What is the problem with the rvalue reference of c++14?

Now there are several structures:

typedef struct _INFO_HEAD{U_INT src_ip;u_int dest_ip;u_int src_port; u_int Dest_port;} info_head;typedef struct _pkt_info{u_long sec;u_long u_sec;u_int pkt_size;u_int pld_size;} pkt_info;typedef struct _PKT {Info_head head;pkt_info info;} Pkt

Although these structures are made up of basic types and do not involve dynamic memory management, the volume is indeed a bit. Where Info_head is 16 bytes and Pkt_info is 24 bytes, then a PKT is 40 bytes. This is just the case on a 32-bit machine.

Then we came across a class that uses the list container to store variables of multiple PKT types.

Class Pkt_list{public:static list< pkt > head_to_pkt;public:static int append (const info_head &, const PKT_INFO &);};

Let's implement the Append () function.

int pkt_list::append (const info_head &head, const pkt_info &info) {PKT Tmp;tmp.head = Head;tmp.info = info;head_to _pkt.push_back (TMP); return 1;}

　　Since PKT only contains basic types, it is good to use it directly, without new, and without worrying about memory management.

Here we see the first question, in order to combine a set of variables of type Info_head and Pkt_info into a variant of the PKT type, you must re-assemble a variant of the PKT type. That is, the memory already has 16B Info_head and 24B Pkt_info, but also use 40B to store and the previous pair of variable values exactly the same type of PKT variable. Although there is a suspicion of wasting memory, but this is not to be avoided, because we can not guarantee that the previous two 16B and 24B things together. So it's not really a waste.

But then another problem is that when you move the PKT type variable into the list<pkt>, the memory is copied once again. Because TMP disappears after the APPEND function ends, it's natural to want to keep the variable in the List<pkt> head_to_pkt, and then copy it.

So, we've used 120B of memory to save the same piece of data. This is indeed a very wasteful move. But there was nothing we could do before c++14.

The concept of rvalue reference, also called move semantics, is proposed in c++14. Concrete how a meaning does not say, directly say the effect, that is can save 40B of overhead. But how did this happen? It is simple to simply move the second 40B directly into the container and not copy it again. So, List<t>::p ush_back (t&); it should be another more efficient version, that is List<t>::p ush_back (t&&);. In general, STL has a rewrite.

Next, in order to use the second version of the Push_back function overload, we must write in the parameter list as the right value of the nameless variable, but if a register variable tmp has been used, then the cost of the 40B is no matter how to save, so TMP has a name, It's not the right value anymore. To get a nameless variable of the PKT type, it is necessary to write a constructor again for PKT. After the whole change, it's probably like this.

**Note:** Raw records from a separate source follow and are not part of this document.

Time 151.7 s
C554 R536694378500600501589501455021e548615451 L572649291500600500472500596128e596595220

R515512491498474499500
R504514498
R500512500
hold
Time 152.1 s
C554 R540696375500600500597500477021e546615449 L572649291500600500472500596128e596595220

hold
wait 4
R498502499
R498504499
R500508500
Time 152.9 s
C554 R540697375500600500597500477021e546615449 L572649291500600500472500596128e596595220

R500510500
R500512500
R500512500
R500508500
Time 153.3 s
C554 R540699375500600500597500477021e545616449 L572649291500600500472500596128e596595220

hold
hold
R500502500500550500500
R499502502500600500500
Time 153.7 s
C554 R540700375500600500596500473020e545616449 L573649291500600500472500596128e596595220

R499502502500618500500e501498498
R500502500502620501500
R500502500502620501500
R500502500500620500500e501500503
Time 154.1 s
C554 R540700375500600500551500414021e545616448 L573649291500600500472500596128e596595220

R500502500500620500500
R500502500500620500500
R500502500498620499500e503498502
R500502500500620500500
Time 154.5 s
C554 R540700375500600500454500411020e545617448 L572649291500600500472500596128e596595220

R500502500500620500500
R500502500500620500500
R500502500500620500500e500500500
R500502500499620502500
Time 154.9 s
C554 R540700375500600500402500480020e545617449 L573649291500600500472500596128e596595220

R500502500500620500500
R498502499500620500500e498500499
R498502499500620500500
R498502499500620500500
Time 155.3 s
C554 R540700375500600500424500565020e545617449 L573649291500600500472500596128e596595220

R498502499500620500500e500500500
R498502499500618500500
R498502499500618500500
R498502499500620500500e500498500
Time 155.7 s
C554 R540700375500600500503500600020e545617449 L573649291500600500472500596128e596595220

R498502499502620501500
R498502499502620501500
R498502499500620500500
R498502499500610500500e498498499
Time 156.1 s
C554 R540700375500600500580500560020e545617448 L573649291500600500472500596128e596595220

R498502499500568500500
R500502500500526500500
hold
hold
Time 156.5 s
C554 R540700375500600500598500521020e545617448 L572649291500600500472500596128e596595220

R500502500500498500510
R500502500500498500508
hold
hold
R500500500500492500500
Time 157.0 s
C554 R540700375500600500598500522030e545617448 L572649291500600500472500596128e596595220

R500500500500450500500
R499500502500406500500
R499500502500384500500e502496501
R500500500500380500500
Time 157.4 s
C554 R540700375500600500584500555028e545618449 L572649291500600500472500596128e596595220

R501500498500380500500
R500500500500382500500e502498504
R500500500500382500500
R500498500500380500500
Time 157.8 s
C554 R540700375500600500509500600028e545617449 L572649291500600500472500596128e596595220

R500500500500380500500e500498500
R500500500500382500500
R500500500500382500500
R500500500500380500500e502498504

Class Pkt{public:pkt () {}pkt (const info_head &h, const pkt_info i): Head (h), info (i) {}info_head head;pkt_info info;};.. . int pkt_list::append (const info_head &head, const pkt_info &info) {head_to_pkt.push_back (PKT (head, info));//w ITH move semantics version being used, it works.  return 1;}

Ok. summed up so much.

What is the problem with the rvalue reference of c++14?